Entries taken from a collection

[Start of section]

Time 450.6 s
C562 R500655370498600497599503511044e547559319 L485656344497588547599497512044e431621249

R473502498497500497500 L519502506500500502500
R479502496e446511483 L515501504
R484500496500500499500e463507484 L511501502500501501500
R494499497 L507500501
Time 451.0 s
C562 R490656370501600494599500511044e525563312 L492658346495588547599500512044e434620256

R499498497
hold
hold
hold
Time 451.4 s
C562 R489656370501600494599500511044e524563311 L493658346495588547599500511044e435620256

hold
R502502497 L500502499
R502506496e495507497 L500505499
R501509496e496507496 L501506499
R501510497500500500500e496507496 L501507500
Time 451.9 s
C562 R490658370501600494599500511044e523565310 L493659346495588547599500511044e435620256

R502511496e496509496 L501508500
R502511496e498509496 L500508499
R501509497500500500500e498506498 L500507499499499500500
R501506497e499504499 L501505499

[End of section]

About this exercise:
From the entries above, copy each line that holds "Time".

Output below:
Time 450.6 s
Time 451.0 s
Time 451.4 s
Time 451.9 s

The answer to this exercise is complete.